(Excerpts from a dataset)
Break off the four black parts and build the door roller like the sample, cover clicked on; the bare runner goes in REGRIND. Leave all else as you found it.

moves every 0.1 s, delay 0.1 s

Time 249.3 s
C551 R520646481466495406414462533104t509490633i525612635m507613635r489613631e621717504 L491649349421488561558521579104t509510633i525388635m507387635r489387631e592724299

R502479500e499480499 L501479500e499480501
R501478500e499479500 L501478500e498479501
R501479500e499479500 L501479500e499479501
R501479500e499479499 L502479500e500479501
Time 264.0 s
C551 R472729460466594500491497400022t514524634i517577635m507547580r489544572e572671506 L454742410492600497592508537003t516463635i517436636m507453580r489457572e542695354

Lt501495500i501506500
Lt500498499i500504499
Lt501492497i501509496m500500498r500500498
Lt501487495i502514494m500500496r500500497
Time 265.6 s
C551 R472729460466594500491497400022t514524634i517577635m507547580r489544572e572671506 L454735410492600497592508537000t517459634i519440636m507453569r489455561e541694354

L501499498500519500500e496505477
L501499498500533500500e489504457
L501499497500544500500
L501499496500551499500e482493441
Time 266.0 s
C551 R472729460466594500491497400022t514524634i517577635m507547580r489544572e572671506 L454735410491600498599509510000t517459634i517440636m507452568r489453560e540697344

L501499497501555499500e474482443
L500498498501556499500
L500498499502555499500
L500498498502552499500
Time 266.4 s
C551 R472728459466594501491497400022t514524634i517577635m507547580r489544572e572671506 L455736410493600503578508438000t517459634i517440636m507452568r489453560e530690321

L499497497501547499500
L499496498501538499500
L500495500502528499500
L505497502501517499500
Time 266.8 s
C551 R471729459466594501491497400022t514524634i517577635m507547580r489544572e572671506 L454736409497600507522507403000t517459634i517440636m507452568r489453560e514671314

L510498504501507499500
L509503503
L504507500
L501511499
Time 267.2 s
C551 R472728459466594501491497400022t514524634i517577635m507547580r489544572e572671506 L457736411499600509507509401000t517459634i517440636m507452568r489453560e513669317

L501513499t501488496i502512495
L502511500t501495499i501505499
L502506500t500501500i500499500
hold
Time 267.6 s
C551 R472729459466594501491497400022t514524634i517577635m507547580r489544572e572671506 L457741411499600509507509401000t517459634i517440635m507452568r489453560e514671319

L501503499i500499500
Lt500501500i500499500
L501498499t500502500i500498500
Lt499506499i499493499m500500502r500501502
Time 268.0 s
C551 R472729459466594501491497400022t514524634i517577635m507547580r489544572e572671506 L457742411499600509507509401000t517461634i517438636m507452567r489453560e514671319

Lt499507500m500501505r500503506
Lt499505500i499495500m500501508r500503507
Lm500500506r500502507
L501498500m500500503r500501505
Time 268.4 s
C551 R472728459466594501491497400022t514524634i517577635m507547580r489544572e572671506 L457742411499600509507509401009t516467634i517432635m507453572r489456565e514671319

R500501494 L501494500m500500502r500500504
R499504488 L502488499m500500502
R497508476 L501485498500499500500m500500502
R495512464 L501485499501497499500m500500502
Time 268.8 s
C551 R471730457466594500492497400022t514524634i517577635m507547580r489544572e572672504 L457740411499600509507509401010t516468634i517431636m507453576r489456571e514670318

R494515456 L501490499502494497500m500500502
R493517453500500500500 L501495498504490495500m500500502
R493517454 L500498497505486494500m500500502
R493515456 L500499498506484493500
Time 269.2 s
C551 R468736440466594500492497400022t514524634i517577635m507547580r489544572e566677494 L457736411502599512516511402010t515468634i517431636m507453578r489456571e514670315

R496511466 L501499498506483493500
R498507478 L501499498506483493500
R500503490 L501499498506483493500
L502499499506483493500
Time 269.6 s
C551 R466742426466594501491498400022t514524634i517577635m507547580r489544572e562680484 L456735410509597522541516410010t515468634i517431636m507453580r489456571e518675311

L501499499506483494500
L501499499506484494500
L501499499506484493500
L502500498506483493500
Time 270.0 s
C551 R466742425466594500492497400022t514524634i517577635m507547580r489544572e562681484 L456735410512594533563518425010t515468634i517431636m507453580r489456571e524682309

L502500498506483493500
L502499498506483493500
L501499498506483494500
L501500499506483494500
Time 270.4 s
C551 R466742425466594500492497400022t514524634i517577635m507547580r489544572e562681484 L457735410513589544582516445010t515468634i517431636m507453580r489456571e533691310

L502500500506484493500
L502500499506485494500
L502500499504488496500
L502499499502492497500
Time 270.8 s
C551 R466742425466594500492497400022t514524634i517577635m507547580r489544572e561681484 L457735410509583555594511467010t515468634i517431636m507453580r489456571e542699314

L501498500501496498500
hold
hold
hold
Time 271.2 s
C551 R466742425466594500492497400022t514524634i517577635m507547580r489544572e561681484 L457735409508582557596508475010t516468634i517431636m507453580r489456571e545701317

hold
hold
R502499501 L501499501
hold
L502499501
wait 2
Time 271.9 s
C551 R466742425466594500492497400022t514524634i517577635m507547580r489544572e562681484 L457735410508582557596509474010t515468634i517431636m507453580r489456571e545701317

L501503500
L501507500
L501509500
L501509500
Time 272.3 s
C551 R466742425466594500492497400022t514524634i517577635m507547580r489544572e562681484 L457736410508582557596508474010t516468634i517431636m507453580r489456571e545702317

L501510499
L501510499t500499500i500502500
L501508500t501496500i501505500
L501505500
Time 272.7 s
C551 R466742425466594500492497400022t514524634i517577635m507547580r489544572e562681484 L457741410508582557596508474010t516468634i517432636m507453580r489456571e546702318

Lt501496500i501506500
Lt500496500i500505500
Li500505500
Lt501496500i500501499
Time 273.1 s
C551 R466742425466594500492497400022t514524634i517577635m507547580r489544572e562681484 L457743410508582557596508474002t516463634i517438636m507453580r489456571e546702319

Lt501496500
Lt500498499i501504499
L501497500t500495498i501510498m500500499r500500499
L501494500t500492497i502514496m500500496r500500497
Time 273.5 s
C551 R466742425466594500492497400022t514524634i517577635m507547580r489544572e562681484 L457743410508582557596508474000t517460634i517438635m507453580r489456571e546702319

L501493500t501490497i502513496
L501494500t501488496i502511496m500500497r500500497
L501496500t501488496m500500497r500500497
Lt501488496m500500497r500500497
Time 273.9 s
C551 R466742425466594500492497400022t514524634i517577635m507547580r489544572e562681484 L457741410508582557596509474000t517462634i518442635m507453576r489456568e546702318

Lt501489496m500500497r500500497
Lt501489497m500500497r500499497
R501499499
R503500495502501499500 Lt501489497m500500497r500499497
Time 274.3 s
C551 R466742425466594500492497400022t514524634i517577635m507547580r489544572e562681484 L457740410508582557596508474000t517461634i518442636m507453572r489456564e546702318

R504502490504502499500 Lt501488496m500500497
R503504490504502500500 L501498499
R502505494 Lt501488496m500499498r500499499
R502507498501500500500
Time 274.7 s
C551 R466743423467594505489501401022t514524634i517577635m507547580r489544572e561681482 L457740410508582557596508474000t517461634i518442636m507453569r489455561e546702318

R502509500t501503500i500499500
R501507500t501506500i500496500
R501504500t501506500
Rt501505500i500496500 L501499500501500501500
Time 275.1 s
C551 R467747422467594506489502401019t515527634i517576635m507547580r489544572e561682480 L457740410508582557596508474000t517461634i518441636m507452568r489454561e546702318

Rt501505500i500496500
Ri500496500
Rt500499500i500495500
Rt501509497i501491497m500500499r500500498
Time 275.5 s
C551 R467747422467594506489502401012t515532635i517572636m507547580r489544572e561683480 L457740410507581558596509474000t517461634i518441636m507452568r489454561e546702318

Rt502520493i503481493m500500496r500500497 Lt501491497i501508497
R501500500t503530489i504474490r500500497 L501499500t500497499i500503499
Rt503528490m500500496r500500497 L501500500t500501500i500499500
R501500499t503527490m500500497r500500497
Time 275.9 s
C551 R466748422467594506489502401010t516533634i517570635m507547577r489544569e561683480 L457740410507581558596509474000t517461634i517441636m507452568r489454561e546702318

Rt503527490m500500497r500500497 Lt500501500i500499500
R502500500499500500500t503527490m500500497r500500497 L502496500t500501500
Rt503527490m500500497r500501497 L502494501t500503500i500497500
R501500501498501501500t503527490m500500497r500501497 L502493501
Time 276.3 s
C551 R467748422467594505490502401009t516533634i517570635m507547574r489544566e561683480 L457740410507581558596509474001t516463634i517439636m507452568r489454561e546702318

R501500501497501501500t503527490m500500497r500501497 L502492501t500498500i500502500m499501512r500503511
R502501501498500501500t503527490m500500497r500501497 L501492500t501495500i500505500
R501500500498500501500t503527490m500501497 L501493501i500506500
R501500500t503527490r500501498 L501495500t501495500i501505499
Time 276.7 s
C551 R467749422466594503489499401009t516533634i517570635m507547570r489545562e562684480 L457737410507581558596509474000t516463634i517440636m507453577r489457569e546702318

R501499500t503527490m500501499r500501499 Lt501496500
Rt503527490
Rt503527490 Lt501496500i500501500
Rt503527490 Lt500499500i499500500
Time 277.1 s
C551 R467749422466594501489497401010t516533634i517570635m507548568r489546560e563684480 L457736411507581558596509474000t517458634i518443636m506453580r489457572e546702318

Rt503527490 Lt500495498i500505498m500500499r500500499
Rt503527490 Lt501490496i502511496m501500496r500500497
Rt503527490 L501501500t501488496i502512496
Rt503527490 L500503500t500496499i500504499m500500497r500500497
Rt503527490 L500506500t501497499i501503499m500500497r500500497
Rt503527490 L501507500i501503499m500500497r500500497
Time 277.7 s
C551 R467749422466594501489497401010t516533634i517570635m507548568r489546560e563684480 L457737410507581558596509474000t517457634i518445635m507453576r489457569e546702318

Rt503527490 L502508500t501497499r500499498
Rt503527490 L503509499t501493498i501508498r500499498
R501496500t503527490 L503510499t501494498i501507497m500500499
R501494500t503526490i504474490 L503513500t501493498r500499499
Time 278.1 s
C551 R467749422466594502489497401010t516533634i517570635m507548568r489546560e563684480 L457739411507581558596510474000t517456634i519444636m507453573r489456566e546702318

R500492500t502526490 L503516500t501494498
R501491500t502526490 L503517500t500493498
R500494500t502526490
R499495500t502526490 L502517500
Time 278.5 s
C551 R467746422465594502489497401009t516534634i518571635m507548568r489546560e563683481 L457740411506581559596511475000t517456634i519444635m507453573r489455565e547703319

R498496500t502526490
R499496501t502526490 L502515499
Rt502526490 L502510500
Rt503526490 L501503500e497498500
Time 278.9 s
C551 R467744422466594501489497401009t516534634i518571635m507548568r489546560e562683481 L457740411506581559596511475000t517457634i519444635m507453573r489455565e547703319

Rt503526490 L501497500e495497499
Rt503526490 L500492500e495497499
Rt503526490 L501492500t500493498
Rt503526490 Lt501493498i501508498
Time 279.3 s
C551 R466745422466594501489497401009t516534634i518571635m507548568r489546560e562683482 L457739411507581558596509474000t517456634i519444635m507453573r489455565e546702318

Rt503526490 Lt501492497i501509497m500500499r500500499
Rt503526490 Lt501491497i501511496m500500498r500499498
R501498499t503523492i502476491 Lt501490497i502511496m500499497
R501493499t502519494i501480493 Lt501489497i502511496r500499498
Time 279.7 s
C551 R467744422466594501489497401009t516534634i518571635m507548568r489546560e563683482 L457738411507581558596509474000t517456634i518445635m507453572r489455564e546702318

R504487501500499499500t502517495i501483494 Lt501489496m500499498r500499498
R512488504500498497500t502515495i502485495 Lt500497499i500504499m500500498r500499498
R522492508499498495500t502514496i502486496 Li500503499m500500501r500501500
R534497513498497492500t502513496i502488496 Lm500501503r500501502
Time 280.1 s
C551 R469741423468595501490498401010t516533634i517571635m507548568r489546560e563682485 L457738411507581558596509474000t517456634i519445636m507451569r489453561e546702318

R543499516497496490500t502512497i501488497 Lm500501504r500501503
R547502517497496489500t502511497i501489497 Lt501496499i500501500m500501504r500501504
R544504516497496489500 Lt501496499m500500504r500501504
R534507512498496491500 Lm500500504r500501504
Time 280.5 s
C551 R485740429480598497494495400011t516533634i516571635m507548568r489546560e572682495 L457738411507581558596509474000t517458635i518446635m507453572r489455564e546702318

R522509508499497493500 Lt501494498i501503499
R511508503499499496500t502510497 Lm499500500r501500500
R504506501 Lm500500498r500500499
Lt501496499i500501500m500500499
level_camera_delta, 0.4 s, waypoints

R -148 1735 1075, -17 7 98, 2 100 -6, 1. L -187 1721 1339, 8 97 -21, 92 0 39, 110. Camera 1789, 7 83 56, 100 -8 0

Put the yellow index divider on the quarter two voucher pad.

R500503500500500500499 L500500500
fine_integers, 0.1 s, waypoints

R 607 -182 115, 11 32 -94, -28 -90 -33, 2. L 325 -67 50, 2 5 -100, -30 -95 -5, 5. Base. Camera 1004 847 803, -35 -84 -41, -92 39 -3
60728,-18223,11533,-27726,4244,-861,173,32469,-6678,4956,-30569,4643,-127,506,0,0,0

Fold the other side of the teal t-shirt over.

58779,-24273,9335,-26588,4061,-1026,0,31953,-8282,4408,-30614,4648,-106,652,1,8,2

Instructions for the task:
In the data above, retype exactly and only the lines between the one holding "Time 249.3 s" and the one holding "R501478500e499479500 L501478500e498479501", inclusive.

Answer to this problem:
Time 249.3 s
C551 R520646481466495406414462533104t509490633i525612635m507613635r489613631e621717504 L491649349421488561558521579104t509510633i525388635m507387635r489387631e592724299

R502479500e499480499 L501479500e499480501
R501478500e499479500 L501478500e498479501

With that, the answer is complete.